It doesn’t mean it’s true either.   It’s a story, to believe it’s truth requires faith.

Those earlier things don’t require an all knowing all loving deity to believe.

Neal

Valid point however...

https://www.forbes.com/sites/quora/2017/12/14/theres-no-such-thing-as-proof-in-the-scientific-world-theres-only-evidence/?sh=403345795392

What do you think is the most counterintuitive yet relevant result in physics?

This isn’t a “result”, as it is not an output of a physical experiment, but it is a fundamental tenet of science that every student eventually has to come to terms with when they study the field.

That is: there is no such thing as proof.

In our day to day lives, we often talk about things with utmost certainty.

I can tell you that right this second, I am sitting in my parents’ house, talking to my brother. If anyone walked into the room, they would see the two of us, and go away knowing that we were in the room.

The proof that we were in the room was the fact that they saw us!

There are all sorts of things that we bandy around as facts — for instance, that England won the football world cup in 1966.

Prove it, you say?

Well, there are recordings (the famous “they think it’s all over… it is now!”), there are photos, you can go and talk to people who were present at the event (I myself have met Geoff Hurst, the man who scored three of the goals in that match).
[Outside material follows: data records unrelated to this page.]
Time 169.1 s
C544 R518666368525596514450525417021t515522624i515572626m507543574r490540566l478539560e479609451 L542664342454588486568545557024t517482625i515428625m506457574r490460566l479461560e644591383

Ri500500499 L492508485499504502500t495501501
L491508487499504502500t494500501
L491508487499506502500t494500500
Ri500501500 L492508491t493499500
You’d have to be a special kind of obstinate to reject the idea that England won the FIFA world cup in 1966.

Nobody doubts that Henry VIII was King of England back in 1536, or that Genghis Khan was generally making life pretty miserable for his enemies back in the 13th century.

But in the scientific realm? Doubt abounds.

None of the things listed above as “proof” would be accepted as such in science — even the simple observation of two people sat in a room with your own eyes!

“Proof” implies that there is no room for error — that you can be 100% sure that what you have written down on the piece of paper is 100% representative of what you are talking about.

And quite simply, that doesn’t exist in the real world.

I cannot prove to you that electrons exist.

No number of scientists in the world can ever prove that the stars are far away, or that the Higg’s Boson exists — or even that the Earth is round (but shh, don’t tell the Flat Earthers that!)

Nobody can prove that things will always fall down when you drop them.

Nobody can prove that energy is conserved.

Nobody can prove that dark matter exists.

Nobody can prove that quantum physics is real.

Because that’s not what science is about.

Proof can only exist when there is no doubt, and there is always doubt. You could be a brain in a vat, living in a crazy simulation. You could be hallucinating everything.

You cannot prove anything.


So, what is to be done?

Well, either you can sit down and just accept that the world is a chaotic insane place, and that since you cannot prove anything about reality, there’s really no point trying.

Or...

You can gather evidence.

That evidence will never be 100% — there’s always the chance that everything you think you know turns out to be false — but the evidence allows you to make current-best-evidence-guesses (for want of a better term) about the behavior of the universe.

We can build up piles and piles of evidence for ideas.

When the pile reaches a certain height, it behoves us to begin to take it rather seriously.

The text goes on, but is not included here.